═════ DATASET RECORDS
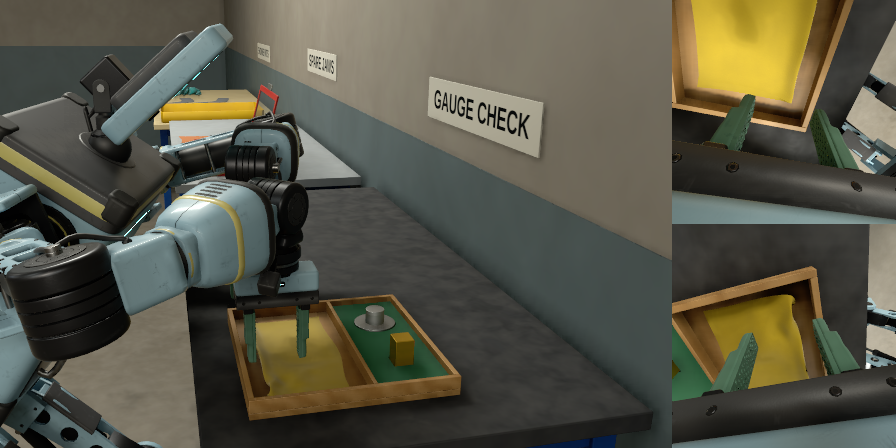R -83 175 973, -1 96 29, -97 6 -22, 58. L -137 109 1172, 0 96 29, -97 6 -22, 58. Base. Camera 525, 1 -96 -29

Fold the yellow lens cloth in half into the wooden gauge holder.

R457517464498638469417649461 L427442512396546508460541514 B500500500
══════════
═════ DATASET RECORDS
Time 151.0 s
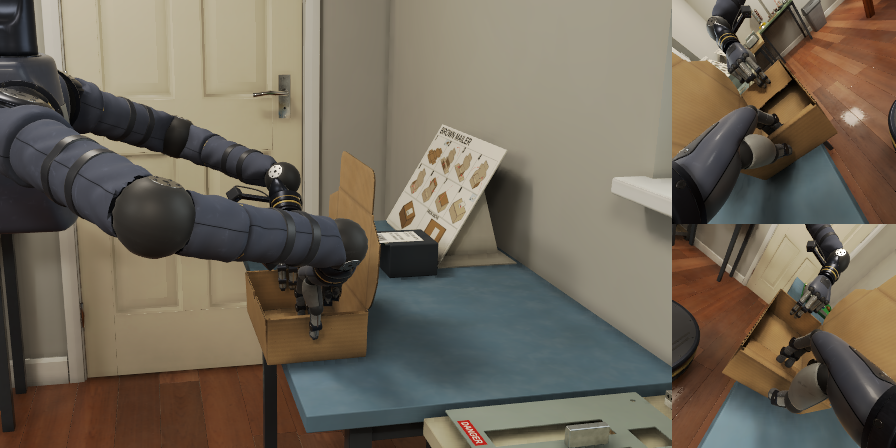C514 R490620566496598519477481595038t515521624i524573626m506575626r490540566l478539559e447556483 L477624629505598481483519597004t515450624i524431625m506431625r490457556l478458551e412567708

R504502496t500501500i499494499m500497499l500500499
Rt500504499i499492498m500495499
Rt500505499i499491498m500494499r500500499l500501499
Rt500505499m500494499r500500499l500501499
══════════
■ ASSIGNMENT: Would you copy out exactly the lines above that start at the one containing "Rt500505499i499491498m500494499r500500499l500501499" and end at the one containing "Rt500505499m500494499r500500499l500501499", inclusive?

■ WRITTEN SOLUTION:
Rt500505499i499491498m500494499r500500499l500501499
Rt500505499m500494499r500500499l500501499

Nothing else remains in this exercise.